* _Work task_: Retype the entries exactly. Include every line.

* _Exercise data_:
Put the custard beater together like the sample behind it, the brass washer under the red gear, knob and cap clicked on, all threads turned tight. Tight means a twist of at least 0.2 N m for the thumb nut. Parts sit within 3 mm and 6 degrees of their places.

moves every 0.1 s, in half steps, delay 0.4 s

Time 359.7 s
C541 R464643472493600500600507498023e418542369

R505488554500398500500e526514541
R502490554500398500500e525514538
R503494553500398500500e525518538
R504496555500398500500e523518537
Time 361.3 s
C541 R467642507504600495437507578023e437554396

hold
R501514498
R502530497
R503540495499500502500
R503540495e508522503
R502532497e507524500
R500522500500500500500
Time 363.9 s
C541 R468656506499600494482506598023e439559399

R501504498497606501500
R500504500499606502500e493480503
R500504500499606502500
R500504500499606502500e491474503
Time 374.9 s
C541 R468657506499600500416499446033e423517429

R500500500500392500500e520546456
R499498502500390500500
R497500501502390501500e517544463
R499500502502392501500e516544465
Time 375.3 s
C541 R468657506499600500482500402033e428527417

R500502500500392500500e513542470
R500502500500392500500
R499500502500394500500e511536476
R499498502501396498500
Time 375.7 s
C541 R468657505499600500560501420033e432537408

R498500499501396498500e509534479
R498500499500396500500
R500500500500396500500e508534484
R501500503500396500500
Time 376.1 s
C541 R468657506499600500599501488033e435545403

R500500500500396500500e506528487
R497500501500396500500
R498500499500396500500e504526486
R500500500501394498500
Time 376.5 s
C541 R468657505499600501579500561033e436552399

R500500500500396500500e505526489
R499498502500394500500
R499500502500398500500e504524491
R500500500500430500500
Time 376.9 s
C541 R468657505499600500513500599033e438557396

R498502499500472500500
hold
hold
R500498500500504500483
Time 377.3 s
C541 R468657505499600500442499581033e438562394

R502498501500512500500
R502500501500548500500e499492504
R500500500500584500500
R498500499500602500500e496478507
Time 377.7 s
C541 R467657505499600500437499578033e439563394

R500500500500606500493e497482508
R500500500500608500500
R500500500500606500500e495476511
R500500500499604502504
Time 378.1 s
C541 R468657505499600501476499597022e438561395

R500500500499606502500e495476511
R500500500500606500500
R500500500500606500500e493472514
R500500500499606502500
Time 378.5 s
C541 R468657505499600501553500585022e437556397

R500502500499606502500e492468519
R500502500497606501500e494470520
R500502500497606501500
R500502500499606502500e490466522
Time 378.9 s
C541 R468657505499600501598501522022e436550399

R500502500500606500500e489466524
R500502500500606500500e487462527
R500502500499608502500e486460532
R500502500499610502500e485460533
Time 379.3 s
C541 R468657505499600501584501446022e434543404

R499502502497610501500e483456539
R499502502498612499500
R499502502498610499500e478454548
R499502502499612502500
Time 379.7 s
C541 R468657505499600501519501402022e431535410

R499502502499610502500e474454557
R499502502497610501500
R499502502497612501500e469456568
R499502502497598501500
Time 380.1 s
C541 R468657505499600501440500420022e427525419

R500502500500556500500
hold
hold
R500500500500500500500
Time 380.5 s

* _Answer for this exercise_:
Put the custard beater together like the sample behind it, the brass washer under the red gear, knob and cap clicked on, all threads turned tight. Tight means a twist of at least 0.2 N m for the thumb nut. Parts sit within 3 mm and 6 degrees of their places.

moves every 0.1 s, in half steps, delay 0.4 s

Time 359.7 s
C541 R464643472493600500600507498023e418542369

R505488554500398500500e526514541
R502490554500398500500e525514538
R503494553500398500500e525518538
R504496555500398500500e523518537
Time 361.3 s
C541 R467642507504600495437507578023e437554396

hold
R501514498
R502530497
R503540495499500502500
R503540495e508522503
R502532497e507524500
R500522500500500500500
Time 363.9 s
C541 R468656506499600494482506598023e439559399

R501504498497606501500
R500504500499606502500e493480503
R500504500499606502500
R500504500499606502500e491474503
Time 374.9 s
C541 R468657506499600500416499446033e423517429

R500500500500392500500e520546456
R499498502500390500500
R497500501502390501500e517544463
R499500502502392501500e516544465
Time 375.3 s
C541 R468657506499600500482500402033e428527417

R500502500500392500500e513542470
R500502500500392500500
R499500502500394500500e511536476
R499498502501396498500
Time 375.7 s
C541 R468657505499600500560501420033e432537408

R498500499501396498500e509534479
R498500499500396500500
R500500500500396500500e508534484
R501500503500396500500
Time 376.1 s
C541 R468657506499600500599501488033e435545403

R500500500500396500500e506528487
R497500501500396500500
R498500499500396500500e504526486
R500500500501394498500
Time 376.5 s
C541 R468657505499600501579500561033e436552399

R500500500500396500500e505526489
R499498502500394500500
R499500502500398500500e504524491
R500500500500430500500
Time 376.9 s
C541 R468657505499600500513500599033e438557396

R498502499500472500500
hold
hold
R500498500500504500483
Time 377.3 s
C541 R468657505499600500442499581033e438562394

R502498501500512500500
R502500501500548500500e499492504
R500500500500584500500
R498500499500602500500e496478507
Time 377.7 s
C541 R467657505499600500437499578033e439563394

R500500500500606500493e497482508
R500500500500608500500
R500500500500606500500e495476511
R500500500499604502504
Time 378.1 s
C541 R468657505499600501476499597022e438561395

R500500500499606502500e495476511
R500500500500606500500
R500500500500606500500e493472514
R500500500499606502500
Time 378.5 s
C541 R468657505499600501553500585022e437556397

R500502500499606502500e492468519
R500502500497606501500e494470520
R500502500497606501500
R500502500499606502500e490466522
Time 378.9 s
C541 R468657505499600501598501522022e436550399

R500502500500606500500e489466524
R500502500500606500500e487462527
R500502500499608502500e486460532
R500502500499610502500e485460533
Time 379.3 s
C541 R468657505499600501584501446022e434543404

R499502502497610501500e483456539
R499502502498612499500
R499502502498610499500e478454548
R499502502499612502500
Time 379.7 s
C541 R468657505499600501519501402022e431535410

R499502502499610502500e474454557
R499502502497610501500
R499502502497612501500e469456568
R499502502497598501500
Time 380.1 s
C541 R468657505499600501440500420022e427525419

R500502500500556500500
hold
hold
R500500500500500500500
Time 380.5 s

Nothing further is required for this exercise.